When you wear a piece of jewelry, and even when putting it on, metallic abrasion can occur. This minuscule abrading is caused by salt in the air, sulfur, acids, and very often, cosmetics on the skin. When you put your jewelry on, your hands may have residue from cosmetics containing zinc, titanium dioxide, and ferric oxide, to name a few. These will rub off tiny fragments of the gold, and these particles look like a black dust. In fact, contrary to common belief, 18 karat gold will leave smudges more easily than gold of lesser purity. It is not because the jewelry is "cheap" that it causes the black marks.

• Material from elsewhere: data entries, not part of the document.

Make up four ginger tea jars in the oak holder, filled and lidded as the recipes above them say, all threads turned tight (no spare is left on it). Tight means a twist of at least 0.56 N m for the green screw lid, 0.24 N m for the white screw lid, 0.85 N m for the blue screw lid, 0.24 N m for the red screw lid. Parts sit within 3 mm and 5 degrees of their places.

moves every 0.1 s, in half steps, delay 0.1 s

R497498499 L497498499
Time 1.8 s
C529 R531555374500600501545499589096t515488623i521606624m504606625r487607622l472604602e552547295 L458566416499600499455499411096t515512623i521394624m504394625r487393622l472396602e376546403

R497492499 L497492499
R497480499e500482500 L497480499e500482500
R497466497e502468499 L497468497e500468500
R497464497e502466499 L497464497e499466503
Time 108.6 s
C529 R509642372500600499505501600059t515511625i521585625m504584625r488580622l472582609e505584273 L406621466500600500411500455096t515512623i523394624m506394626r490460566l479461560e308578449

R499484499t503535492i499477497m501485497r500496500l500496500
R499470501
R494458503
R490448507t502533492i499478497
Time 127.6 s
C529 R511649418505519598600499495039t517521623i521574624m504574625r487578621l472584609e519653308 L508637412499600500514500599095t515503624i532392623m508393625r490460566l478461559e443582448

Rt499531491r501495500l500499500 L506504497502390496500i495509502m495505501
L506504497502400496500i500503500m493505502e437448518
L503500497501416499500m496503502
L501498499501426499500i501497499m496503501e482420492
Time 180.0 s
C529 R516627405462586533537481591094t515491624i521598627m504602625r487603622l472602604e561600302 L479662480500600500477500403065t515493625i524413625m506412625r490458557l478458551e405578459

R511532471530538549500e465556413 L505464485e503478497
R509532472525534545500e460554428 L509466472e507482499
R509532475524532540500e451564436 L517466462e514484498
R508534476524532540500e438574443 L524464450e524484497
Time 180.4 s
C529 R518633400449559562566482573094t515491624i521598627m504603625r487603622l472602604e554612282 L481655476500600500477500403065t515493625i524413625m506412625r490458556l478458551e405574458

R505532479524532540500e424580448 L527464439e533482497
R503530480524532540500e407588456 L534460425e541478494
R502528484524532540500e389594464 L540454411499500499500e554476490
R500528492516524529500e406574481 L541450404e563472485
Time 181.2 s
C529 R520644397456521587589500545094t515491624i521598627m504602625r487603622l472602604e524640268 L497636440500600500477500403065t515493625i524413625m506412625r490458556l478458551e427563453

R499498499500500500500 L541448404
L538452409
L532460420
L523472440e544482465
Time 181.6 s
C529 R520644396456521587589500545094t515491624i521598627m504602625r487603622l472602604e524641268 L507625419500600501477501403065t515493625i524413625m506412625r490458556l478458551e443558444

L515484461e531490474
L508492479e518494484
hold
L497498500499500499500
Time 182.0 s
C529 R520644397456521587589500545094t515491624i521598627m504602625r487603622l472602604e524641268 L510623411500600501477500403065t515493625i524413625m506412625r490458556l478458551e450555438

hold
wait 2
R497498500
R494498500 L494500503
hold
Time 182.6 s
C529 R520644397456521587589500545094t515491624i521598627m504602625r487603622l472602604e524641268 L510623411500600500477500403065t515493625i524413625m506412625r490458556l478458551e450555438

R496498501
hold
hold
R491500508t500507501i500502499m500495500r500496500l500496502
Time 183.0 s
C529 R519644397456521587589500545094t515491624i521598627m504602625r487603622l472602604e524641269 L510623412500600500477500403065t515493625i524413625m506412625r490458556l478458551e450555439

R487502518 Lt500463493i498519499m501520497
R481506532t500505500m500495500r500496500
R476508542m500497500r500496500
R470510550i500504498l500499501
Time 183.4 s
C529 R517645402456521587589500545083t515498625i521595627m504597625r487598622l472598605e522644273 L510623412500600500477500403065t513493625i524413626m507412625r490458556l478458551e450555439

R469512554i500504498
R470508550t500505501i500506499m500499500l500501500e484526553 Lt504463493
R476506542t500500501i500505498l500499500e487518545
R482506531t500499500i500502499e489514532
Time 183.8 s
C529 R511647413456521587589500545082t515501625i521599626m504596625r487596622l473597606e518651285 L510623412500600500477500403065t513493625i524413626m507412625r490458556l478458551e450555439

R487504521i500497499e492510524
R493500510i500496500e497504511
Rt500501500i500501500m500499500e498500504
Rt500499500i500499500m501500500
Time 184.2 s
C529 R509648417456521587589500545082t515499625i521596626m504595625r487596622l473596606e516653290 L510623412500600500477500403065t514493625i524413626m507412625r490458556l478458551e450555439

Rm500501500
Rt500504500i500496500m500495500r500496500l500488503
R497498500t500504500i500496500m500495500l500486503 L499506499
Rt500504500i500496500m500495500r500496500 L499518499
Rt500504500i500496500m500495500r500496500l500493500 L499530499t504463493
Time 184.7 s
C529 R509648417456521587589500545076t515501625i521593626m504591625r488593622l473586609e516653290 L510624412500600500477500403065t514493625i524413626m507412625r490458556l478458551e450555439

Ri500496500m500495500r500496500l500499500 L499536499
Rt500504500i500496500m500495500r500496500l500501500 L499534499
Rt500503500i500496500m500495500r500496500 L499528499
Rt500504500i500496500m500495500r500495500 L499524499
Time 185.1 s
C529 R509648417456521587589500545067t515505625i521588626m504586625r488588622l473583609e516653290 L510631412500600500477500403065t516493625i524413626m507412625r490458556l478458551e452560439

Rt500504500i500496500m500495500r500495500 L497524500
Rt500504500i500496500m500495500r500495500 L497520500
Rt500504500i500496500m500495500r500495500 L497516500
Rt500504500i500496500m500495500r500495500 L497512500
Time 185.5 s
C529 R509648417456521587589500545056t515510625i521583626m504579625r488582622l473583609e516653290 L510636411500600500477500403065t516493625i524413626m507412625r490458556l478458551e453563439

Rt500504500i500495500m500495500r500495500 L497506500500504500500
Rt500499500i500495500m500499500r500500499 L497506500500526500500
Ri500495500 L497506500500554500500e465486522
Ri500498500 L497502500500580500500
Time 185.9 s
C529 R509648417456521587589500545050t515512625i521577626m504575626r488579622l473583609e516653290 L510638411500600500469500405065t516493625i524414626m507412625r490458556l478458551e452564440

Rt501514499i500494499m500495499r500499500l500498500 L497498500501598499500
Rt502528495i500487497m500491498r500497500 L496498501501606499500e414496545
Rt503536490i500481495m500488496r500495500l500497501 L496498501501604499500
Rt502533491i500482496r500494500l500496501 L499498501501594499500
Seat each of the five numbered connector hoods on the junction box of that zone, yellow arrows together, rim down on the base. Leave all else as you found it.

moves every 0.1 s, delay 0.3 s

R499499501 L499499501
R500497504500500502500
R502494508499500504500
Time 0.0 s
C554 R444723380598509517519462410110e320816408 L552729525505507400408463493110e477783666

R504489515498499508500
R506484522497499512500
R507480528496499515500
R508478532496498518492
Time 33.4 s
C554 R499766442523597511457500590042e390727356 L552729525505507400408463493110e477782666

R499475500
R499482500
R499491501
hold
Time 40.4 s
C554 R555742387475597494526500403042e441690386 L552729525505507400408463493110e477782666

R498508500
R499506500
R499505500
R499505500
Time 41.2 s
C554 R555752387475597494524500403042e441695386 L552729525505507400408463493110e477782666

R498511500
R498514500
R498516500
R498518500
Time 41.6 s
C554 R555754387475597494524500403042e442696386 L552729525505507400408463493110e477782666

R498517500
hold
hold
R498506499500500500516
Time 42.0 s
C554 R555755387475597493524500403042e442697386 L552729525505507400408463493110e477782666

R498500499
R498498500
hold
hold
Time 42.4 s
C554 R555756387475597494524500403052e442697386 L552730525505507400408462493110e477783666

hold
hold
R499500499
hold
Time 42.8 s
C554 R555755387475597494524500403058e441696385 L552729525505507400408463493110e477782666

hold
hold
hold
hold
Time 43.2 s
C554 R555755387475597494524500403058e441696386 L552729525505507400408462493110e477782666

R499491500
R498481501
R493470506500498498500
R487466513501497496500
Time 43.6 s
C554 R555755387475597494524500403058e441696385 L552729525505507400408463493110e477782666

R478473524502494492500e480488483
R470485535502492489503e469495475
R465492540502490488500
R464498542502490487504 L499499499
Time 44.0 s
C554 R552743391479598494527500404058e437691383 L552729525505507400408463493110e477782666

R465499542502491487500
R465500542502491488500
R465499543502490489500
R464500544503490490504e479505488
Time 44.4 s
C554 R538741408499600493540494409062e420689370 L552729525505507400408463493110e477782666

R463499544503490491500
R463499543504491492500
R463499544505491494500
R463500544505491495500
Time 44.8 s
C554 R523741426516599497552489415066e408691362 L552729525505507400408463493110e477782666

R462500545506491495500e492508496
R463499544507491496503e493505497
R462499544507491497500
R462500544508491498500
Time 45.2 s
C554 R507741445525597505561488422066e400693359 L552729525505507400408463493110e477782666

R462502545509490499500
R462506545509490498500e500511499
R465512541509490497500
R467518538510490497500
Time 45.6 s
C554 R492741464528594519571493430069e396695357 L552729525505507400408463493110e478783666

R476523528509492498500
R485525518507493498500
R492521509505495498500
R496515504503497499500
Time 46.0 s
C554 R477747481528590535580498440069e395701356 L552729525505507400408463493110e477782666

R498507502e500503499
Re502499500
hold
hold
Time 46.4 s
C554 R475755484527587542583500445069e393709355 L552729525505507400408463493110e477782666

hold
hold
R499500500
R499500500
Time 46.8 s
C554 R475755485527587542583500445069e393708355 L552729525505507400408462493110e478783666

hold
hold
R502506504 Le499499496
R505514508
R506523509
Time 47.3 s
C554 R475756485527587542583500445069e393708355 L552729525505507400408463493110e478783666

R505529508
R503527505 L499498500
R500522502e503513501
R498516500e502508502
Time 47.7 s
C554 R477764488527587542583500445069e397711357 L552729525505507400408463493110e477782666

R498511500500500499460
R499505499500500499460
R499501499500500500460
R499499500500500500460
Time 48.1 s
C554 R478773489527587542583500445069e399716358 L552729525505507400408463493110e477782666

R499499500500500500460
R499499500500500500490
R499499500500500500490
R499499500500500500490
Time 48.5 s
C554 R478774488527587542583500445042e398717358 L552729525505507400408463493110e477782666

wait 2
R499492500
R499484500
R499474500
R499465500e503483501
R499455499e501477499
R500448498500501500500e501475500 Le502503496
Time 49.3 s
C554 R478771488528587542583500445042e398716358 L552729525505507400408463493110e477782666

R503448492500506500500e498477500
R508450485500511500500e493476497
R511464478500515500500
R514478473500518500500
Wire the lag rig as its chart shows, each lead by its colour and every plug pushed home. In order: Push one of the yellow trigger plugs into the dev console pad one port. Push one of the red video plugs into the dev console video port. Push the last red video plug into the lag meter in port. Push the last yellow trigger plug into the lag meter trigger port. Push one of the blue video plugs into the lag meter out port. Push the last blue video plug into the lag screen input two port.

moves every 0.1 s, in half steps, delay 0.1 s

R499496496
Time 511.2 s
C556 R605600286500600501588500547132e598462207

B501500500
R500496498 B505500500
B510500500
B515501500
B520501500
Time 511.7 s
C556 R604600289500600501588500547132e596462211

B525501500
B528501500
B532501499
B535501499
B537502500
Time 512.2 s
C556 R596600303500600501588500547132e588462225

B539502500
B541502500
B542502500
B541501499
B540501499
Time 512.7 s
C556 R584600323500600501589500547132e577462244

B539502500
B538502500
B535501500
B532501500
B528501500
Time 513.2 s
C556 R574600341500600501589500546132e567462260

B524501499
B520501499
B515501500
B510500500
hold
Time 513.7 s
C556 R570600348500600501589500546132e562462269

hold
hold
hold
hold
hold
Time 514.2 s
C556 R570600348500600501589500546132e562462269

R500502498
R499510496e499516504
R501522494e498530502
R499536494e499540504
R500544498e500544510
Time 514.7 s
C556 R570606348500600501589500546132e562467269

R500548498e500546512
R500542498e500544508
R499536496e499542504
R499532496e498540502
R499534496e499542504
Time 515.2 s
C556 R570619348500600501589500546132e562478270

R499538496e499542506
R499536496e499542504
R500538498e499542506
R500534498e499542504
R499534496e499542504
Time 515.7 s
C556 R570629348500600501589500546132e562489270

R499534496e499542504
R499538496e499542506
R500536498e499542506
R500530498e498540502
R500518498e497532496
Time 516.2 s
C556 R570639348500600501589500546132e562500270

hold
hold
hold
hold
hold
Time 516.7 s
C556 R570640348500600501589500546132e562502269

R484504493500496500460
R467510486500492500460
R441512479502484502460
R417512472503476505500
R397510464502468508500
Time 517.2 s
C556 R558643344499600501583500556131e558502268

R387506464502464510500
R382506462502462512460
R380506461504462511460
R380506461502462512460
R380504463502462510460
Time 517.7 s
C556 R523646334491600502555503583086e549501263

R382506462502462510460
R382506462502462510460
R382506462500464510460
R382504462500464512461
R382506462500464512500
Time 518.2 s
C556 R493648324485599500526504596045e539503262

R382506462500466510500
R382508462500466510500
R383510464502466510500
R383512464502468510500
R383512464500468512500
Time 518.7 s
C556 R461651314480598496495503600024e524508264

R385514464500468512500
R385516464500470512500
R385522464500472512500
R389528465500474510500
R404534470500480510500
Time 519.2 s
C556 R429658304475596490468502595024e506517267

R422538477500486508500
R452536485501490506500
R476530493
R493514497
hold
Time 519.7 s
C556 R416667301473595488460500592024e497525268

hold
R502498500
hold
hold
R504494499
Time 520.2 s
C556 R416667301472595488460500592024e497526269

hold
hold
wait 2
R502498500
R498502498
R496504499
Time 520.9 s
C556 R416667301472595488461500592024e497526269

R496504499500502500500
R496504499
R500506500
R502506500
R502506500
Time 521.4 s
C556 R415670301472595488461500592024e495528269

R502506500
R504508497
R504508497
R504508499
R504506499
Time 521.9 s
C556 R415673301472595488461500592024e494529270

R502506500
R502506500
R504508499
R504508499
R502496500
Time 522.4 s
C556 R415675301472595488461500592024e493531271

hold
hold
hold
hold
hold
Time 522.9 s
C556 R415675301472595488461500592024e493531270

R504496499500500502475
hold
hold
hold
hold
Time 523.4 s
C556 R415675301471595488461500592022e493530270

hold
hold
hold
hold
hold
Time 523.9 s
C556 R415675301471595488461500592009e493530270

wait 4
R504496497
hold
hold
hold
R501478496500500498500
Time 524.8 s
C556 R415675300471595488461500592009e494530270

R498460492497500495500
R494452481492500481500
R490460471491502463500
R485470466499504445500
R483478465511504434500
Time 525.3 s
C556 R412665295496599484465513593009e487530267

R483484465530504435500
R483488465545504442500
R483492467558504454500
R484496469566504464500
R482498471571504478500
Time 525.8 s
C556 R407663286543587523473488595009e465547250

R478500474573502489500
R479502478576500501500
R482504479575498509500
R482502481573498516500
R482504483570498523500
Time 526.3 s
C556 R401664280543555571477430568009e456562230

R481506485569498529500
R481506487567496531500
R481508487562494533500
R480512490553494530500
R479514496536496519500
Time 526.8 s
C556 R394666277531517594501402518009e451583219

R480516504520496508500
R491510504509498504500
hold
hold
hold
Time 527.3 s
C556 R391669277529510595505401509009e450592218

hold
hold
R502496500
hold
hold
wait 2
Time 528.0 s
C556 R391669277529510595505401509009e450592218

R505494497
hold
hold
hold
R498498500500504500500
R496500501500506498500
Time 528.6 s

If you are suffering from blacking of your skin when you have contact to a gold piece of jewelry, analyze your surroundings. Do you live in an area that has salty air? Are you perspiring a lot? Is there air pollution where you live? Are you using lotions or cosmetics? Does your skin stay damp where the jewelry touches you? These are some of the causes of the marks.

To help cut down on the skin blackening, or black dermographism, from gold jewelry, make a habit of removing your jewelry often and cleaning both your skin and the jewelry before putting it on. Painting on a bit of clear nail polish will help to minimize the abrasion as well.  This also helps with any allergies to the metals in the gold jewelry.